Error while retrieving results from a job that run on EC2

User 2059 | 6/17/2015, 2:35:57 PM

Hi,

I'm trying to run a simple job on EC2. I use the following script:

import graphlab as gl def add(x, y): return x + y ec2 = gl.deploy.environment.EC2(name='addition', s3_folder_path=my_test_folder, aws_access_key=my_aws_access_key, aws_secret_key=my_aws_secret_key, region='eu-west-1', tags=my_tags) job = gl.deploy.job.create(add, x = 1, y = 1, environment = ec2) print 'Job finished with results: ' + str(job.get_results())

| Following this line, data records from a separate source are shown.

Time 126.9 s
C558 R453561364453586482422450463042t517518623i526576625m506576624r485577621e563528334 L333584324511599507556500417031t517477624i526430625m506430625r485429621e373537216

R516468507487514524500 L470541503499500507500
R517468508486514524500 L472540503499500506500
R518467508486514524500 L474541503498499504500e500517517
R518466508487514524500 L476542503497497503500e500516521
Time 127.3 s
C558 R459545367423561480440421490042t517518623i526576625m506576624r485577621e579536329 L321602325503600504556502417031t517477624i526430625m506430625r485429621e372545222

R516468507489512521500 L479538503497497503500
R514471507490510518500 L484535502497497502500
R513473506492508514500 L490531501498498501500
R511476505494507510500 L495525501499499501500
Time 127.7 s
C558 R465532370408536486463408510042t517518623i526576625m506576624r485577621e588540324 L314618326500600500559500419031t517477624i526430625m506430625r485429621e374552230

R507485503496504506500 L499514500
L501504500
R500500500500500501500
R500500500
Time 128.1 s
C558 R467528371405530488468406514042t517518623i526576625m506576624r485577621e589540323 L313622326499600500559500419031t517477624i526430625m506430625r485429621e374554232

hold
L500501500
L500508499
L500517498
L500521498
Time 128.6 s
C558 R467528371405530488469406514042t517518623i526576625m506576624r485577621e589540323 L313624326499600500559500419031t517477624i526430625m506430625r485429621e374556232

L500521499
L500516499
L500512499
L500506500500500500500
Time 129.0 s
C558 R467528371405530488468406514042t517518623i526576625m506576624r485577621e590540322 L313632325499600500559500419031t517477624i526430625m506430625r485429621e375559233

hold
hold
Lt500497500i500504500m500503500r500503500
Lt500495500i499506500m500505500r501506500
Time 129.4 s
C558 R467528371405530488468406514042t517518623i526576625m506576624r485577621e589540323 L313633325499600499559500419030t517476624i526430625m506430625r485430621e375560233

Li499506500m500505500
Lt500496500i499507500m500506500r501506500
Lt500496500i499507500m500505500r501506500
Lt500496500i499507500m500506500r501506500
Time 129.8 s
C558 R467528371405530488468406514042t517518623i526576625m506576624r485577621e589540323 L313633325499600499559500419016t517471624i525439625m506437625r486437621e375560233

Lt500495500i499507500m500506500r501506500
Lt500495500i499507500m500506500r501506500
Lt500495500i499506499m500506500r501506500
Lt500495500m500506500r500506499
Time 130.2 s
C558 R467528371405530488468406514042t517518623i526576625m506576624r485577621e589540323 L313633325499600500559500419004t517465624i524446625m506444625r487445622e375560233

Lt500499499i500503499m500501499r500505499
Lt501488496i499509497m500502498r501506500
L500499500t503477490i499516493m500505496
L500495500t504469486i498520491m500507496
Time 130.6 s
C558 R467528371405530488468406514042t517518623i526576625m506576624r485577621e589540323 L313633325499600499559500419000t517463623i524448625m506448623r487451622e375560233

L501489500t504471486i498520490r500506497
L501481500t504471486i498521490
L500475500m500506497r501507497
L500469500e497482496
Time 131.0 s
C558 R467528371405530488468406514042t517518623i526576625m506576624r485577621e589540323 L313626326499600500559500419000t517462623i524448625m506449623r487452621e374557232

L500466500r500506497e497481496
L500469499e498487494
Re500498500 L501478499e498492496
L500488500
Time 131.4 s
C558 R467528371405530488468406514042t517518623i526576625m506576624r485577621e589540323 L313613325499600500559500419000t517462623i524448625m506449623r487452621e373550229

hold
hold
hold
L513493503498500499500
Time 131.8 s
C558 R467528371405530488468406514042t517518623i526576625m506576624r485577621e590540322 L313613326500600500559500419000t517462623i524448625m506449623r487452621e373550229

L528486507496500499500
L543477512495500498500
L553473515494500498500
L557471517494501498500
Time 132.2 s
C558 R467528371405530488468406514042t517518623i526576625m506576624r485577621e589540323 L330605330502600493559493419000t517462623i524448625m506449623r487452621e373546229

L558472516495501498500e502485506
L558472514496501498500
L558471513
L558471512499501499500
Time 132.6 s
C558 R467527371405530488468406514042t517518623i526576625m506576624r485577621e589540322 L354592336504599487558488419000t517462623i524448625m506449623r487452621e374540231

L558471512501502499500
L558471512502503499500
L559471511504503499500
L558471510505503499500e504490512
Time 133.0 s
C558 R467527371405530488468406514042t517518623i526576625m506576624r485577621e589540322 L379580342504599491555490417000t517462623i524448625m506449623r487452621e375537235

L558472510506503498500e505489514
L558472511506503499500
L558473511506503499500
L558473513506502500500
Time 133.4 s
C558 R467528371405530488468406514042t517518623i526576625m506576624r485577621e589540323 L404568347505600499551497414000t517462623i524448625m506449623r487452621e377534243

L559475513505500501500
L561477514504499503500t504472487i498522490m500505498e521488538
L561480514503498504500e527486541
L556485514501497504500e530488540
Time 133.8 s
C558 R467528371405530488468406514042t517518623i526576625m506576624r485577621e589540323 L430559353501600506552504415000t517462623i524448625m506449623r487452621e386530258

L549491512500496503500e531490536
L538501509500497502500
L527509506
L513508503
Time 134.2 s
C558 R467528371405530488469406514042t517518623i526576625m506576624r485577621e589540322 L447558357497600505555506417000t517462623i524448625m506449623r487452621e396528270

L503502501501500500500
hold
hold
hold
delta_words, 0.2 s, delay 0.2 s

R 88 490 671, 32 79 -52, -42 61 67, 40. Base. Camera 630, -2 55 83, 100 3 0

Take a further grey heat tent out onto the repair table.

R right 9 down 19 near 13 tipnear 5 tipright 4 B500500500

I see that an EC2 instance starts and terminates as expected and that job is scheduled. Although, there is an error risen on job.get_results():

Traceback (most recent call last): File "code/ec2.py", line 20, in <module> print 'Job finished with results: ' + str(job.get_results()) File "/Users/aleksandra.wozniak/anaconda/envs/dato-env/lib/python2.7/site-packages/graphlab/deploy/_job.py", line 473, in get_results self._wait_for_job_finish() File "/Users/aleksandra.wozniak/anaconda/envs/dato-env/lib/python2.7/site-packages/graphlab/deploy/_job.py", line 603, in _wait_for_job_finish while not self._job_finished(): File "/Users/aleksandra.wozniak/anaconda/envs/dato-env/lib/python2.7/site-packages/graphlab/deploy/_job.py", line 597, in _job_finished return self._is_final_state(self.get_status(_silent = True)) File "/Users/aleksandra.wozniak/anaconda/envs/dato-env/lib/python2.7/site-packages/graphlab/deploy/_job.py", line 347, in get_status self._finalize() File "/Users/aleksandra.wozniak/anaconda/envs/dato-env/lib/python2.7/site-packages/graphlab/deploy/_job.py", line 830, in _finalize self._metrics[-1]['status'] == 'Failed': IndexError: list index out of range

Moreover, I cannot access logs of this job from GraphLab Canvas (there is no link to the log file). I'm using GraphLab Create v. 1.4.1.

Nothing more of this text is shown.